My current tiddlywiki solution isn't bad. It is cross platform, the notes are stored in plain text in the html file, I can rsync the html file for duplication and backup. It is totally portable, and I can print a number of notes at once with no problems. It is dead easy to use, once you know the basic syntax, and it requires no extra pieces of software (other than a web browser). The search box, as I've mentioned, leaves a lot to be desired - it is slow, it can only find sequential words, it can't do any filtering by tag or word, and you cannot sort results (or anything) at all. TiddlyWiki also doesn't seem to scale well at all, nor is it terribly smart.

I've looked at a number of solutions, but I've found them all majorly deficient on a few counts. Simple note taking software, like tomboy, has poor searchability. Web based productivity software, like ijot, notely, or google notebook, is by definition utterly inaccessible without the web. Regular wikis, like DokuWiki or MediaWiki, require a full on LAMP stack--yuck! Mindmapping software, like FreeMind, doesn't seem to scale or be particularly searchable, and Microsoft's OneNote fails utterly on the lock-in front, as well as a few others. Outlining software, like KnowIt or BasKet, takes too much fiddling with organization to be worth the benefits their interface bring. The portable wikis, like Zim and TiddlyWiki, all have some major deficiencies as well--typically lousy searching and poor scalability (tiddlywiki scales poorly from a performance standpoint, Zim from a usability standpoint).

The only other two ideas I can think of are pen and paper, which obviously isn't searchable at all, and doing the whole text document in nested folders (the folders acting as "tags"). The text document idea isn't bad, I can index it with some kind of database (google desktop might work here) to make it searchable, and there always grep for regular expressions, but folders aren't as good as tags and this would require an awful lot of organizing, tagging, and whatnot.

The mythical ideal situation would be something like an offline gmail account. Something where you could create your note, tag it, and archive it, but that would have great search functions (like including/excluding tags). I don't think type of search functionality is really possible without a database, and I'm fine with a database so long as that isn't where my notes are stored. If there was a way to search text files as efficiently as you can search archived gmail, I'd love to know about it.

For now I may use a combination of two methods. I may use a pen and paper to take notes, then clean them up and throw them into tiddlywiki or text documents.
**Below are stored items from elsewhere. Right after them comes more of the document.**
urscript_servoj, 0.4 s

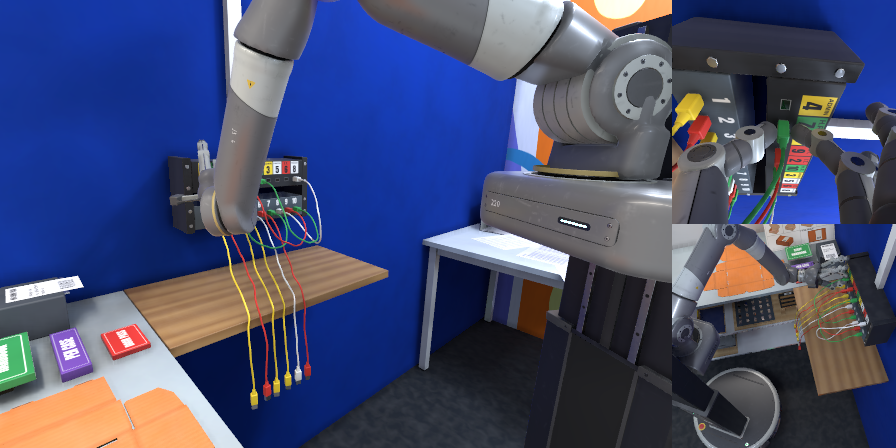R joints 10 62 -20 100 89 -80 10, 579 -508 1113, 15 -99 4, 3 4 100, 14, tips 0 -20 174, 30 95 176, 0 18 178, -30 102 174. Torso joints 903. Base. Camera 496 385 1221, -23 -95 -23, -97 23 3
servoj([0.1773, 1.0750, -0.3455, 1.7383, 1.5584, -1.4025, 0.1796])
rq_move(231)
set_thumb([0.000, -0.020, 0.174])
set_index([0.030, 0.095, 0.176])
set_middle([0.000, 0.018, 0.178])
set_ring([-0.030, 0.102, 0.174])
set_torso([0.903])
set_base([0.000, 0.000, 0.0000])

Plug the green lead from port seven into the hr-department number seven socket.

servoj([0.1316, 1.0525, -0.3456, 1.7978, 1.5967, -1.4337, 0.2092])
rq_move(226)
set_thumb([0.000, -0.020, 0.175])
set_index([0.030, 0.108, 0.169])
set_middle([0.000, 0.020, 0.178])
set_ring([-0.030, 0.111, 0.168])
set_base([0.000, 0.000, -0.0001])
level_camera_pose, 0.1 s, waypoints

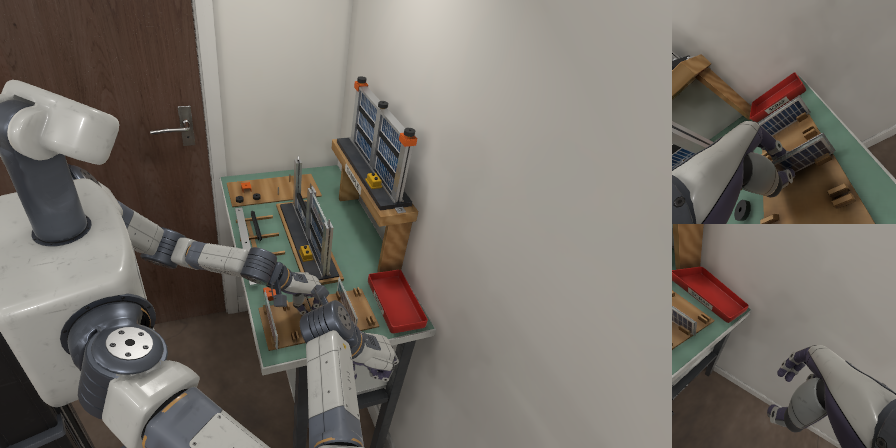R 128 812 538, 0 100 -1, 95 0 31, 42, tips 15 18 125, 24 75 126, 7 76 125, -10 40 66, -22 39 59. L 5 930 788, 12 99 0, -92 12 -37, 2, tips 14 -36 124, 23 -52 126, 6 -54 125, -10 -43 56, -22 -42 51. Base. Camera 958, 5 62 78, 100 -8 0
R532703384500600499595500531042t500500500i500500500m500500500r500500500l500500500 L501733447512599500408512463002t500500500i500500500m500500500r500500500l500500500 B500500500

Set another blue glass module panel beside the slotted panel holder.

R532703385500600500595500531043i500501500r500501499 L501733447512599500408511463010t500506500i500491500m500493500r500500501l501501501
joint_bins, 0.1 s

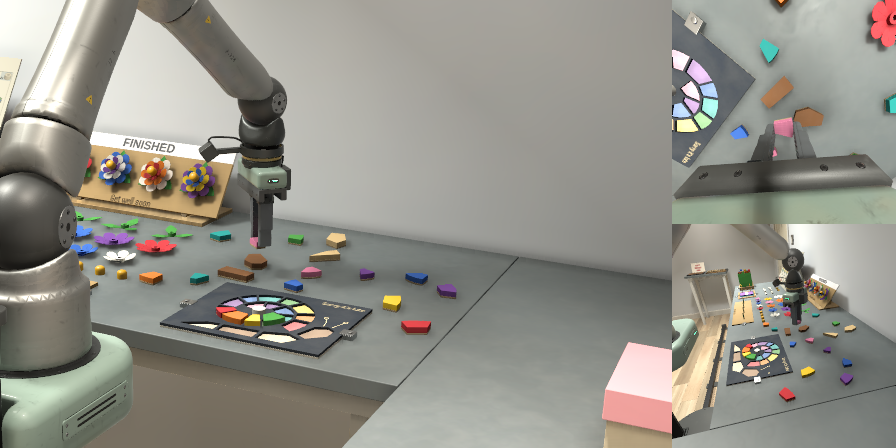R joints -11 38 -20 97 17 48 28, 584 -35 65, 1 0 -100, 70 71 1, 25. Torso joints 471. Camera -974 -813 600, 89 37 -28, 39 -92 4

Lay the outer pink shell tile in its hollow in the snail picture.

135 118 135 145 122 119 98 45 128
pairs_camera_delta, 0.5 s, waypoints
The extra step to do this is probably worth it because it will help my notes become more readable and more focused.

If any of you have systems that have worked great for you on most of the fronts I've listed, I'd be interested to hear them!

2 Comments:

Blogger jambarama said...

As two notes: I found disabling animations on the tiddlywikis makes the searching tolerable. Not good - it still can't find misspelled or non sequential terms, but tolerable.

I also looked at evernote. Evernote is awesome - it does everything I want. It is also Windows only. I tried wine and crossover, I tried so hard, but it just wouldn't work.

Of course since I have an XP virtual machine I can run seamlessly on my desktop, that would work except for this: every time I lose network connectivity, my Windows apps freeze up (of course they do, I've essentially remoted into the windows "machine"). But this just won't work because I have to reconnect wirelessly, kill the remote desktop script, and restart it. Yuck.

11 October, 2007  
Anonymous Anonymous said...

What I've decided to do this semester is to have a tiddlywiki for each subject. I modified the "new journal" function so that it creates a class note, and "new tiddler" so that it creates a blank case brief.

It turns out tiddlywiki supports some limited regular expressions, so you can find some misspelled stuff. You're still up a creek without a paddle for finding non-sequential words unless do an initial tiddly wiki search, then a browser find thereafter.